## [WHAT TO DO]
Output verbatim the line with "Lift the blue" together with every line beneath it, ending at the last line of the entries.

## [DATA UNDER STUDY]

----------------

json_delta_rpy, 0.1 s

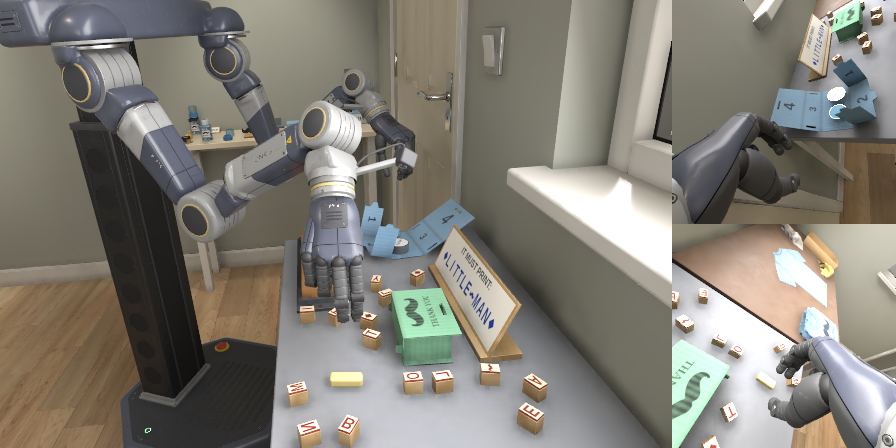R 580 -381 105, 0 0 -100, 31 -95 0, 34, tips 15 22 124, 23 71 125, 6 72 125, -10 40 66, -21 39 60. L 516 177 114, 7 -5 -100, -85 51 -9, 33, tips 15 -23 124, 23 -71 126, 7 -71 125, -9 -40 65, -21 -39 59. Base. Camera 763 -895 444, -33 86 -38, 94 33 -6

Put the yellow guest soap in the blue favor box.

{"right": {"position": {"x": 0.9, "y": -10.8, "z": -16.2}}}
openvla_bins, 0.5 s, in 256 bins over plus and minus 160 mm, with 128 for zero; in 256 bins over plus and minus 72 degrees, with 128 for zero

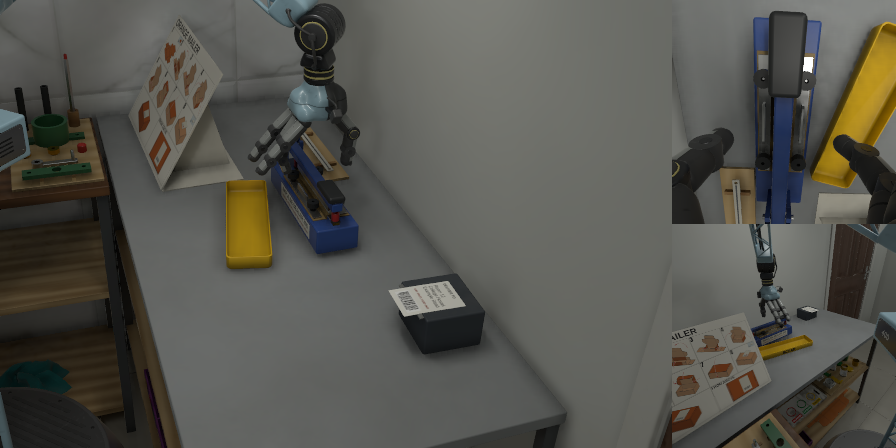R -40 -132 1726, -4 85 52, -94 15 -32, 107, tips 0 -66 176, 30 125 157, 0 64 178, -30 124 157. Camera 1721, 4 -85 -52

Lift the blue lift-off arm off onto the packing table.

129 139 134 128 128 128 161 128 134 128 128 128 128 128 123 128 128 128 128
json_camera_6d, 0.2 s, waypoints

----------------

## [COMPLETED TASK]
Lift the blue lift-off arm off onto the packing table.

129 139 134 128 128 128 161 128 134 128 128 128 128 128 123 128 128 128 128
json_camera_6d, 0.2 s, waypoints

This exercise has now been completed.